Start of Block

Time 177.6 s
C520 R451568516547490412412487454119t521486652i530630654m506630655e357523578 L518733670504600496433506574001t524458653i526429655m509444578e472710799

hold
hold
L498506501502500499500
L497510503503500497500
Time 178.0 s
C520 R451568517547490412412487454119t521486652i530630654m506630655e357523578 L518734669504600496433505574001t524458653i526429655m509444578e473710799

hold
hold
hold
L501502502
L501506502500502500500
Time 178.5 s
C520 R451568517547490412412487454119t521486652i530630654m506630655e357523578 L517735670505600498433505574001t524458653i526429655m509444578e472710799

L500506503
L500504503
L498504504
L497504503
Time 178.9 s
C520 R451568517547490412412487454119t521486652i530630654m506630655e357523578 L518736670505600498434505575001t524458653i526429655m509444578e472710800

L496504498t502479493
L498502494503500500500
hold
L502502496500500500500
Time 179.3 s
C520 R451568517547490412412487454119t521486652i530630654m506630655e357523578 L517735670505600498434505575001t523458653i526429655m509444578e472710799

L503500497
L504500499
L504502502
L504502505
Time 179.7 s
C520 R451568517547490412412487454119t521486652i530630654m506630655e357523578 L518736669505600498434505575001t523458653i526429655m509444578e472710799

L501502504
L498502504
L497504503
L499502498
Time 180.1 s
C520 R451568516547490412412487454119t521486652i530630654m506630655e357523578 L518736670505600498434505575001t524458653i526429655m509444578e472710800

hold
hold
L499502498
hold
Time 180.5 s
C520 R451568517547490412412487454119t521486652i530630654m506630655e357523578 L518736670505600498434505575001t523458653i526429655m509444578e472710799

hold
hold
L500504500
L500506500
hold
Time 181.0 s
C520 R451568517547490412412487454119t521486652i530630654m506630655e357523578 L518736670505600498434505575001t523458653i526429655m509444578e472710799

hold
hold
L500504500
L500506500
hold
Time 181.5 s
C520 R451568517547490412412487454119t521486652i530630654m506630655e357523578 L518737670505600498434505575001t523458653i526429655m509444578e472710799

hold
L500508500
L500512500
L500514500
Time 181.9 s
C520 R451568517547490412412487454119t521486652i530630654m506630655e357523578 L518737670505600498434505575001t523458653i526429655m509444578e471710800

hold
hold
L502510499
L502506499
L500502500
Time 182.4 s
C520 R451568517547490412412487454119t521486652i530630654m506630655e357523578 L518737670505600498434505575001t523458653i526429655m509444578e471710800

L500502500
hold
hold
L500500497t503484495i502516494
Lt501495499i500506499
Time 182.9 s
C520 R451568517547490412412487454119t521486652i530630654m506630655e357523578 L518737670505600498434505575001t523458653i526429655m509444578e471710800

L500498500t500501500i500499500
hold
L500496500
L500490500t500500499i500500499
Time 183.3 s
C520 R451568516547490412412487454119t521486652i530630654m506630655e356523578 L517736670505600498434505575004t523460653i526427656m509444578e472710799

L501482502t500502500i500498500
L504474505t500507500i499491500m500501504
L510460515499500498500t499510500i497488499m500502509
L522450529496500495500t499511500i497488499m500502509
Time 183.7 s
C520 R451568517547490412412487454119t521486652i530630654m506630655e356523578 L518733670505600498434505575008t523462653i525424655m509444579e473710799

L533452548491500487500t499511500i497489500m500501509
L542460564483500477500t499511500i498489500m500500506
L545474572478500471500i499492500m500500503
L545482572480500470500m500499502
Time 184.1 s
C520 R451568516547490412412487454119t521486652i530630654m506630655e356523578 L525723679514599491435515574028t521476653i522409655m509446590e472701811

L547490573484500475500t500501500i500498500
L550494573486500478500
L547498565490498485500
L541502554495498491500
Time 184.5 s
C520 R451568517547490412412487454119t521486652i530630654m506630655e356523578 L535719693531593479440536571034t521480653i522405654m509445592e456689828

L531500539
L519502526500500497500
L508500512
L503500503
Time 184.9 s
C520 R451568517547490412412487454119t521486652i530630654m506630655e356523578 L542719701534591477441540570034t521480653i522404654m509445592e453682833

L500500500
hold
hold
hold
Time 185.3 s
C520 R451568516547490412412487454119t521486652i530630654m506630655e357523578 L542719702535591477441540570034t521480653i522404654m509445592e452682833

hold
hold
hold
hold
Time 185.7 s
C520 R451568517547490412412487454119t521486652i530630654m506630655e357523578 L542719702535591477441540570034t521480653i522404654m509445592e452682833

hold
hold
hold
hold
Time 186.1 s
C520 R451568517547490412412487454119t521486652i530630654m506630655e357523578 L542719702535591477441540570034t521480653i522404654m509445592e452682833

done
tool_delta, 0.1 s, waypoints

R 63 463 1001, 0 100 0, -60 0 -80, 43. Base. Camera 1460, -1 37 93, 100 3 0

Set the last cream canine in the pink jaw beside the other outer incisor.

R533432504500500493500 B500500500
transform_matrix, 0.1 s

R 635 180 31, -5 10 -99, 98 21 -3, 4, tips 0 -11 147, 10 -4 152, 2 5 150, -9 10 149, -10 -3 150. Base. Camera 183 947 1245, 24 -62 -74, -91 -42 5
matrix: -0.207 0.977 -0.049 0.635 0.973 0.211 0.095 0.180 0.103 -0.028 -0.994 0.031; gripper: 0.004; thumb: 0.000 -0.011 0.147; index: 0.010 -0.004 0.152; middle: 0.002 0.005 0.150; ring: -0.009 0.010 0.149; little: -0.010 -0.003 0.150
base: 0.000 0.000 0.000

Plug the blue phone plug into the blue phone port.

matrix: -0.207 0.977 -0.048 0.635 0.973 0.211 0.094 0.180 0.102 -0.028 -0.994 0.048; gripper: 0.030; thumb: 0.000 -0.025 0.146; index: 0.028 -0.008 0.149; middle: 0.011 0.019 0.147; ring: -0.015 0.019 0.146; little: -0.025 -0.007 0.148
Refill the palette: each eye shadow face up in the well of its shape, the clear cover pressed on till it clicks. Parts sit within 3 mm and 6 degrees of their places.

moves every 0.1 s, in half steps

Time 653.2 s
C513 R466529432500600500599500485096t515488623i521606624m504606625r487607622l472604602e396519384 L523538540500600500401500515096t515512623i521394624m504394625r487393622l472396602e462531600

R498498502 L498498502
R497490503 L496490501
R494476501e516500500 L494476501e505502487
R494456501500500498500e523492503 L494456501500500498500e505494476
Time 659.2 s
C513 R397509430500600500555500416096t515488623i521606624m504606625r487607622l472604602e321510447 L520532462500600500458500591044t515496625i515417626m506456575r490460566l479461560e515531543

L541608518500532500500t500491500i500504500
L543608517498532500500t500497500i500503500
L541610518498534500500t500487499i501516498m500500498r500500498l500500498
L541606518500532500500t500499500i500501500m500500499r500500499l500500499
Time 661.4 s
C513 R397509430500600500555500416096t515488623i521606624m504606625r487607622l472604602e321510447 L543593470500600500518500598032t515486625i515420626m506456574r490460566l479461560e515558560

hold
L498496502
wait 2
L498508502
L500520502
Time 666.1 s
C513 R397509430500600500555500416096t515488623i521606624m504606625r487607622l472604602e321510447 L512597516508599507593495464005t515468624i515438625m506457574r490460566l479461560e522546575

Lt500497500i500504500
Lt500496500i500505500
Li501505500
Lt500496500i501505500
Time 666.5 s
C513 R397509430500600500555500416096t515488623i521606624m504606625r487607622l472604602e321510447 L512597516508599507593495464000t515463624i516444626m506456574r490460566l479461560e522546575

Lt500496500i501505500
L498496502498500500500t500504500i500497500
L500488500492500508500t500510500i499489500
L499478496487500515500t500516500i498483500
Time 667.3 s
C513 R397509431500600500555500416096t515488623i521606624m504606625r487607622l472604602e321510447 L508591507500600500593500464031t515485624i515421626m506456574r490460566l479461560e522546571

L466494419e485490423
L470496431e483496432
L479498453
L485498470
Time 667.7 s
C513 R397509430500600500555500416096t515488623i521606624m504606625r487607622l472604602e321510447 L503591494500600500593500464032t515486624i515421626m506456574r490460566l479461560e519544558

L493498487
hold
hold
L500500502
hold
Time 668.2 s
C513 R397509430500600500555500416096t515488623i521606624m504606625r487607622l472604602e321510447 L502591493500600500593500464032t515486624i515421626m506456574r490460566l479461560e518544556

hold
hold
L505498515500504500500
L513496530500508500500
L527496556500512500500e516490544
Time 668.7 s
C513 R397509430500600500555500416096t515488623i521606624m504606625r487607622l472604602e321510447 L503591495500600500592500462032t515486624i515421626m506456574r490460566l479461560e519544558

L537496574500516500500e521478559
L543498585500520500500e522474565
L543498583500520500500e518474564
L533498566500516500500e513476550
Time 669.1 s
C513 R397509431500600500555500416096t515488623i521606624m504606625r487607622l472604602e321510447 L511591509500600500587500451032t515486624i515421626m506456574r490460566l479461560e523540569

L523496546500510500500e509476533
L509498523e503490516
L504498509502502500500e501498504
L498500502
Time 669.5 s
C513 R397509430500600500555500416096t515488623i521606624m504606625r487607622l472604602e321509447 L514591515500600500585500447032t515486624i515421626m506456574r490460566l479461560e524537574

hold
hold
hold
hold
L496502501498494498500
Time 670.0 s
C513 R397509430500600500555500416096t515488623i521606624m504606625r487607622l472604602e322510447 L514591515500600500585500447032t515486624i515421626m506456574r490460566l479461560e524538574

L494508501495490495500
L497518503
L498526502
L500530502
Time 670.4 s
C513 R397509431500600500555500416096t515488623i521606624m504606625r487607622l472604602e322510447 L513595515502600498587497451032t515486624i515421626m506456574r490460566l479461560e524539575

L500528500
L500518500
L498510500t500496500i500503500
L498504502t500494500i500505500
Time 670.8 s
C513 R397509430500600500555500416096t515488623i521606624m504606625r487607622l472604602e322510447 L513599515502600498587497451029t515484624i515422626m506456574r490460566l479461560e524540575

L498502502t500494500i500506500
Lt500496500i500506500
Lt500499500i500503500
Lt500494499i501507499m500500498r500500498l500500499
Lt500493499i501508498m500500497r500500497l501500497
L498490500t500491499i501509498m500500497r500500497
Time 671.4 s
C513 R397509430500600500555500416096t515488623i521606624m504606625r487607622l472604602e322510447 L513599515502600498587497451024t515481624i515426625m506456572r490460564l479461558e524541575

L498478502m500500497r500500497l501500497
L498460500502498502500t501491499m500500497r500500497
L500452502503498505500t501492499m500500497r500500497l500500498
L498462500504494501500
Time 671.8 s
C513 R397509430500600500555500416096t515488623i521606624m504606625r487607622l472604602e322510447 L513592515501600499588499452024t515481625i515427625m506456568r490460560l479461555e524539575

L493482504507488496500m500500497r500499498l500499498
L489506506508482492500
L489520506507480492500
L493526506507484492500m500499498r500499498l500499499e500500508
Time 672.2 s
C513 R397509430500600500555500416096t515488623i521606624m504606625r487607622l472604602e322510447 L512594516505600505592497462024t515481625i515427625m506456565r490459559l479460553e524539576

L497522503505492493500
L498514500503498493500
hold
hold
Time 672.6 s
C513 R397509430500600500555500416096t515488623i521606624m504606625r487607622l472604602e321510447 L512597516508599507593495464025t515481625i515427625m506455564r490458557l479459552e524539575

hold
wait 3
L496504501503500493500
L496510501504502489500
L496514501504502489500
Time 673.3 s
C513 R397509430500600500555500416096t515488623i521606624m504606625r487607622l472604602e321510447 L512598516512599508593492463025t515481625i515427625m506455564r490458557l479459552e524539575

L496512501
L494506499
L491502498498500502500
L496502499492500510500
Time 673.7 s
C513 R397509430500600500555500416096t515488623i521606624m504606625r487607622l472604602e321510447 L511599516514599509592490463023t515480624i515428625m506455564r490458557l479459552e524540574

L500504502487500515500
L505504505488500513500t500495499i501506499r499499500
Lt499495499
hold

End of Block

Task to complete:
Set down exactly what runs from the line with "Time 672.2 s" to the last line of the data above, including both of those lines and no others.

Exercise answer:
Time 672.2 s
C513 R397509430500600500555500416096t515488623i521606624m504606625r487607622l472604602e322510447 L512594516505600505592497462024t515481625i515427625m506456565r490459559l479460553e524539576

L497522503505492493500
L498514500503498493500
hold
hold
Time 672.6 s
C513 R397509430500600500555500416096t515488623i521606624m504606625r487607622l472604602e321510447 L512597516508599507593495464025t515481625i515427625m506455564r490458557l479459552e524539575

hold
wait 3
L496504501503500493500
L496510501504502489500
L496514501504502489500
Time 673.3 s
C513 R397509430500600500555500416096t515488623i521606624m504606625r487607622l472604602e321510447 L512598516512599508593492463025t515481625i515427625m506455564r490458557l479459552e524539575

L496512501
L494506499
L491502498498500502500
L496502499492500510500
Time 673.7 s
C513 R397509430500600500555500416096t515488623i521606624m504606625r487607622l472604602e321510447 L511599516514599509592490463023t515480624i515428625m506455564r490458557l479459552e524540574

L500504502487500515500
L505504505488500513500t500495499i501506499r499499500
Lt499495499
hold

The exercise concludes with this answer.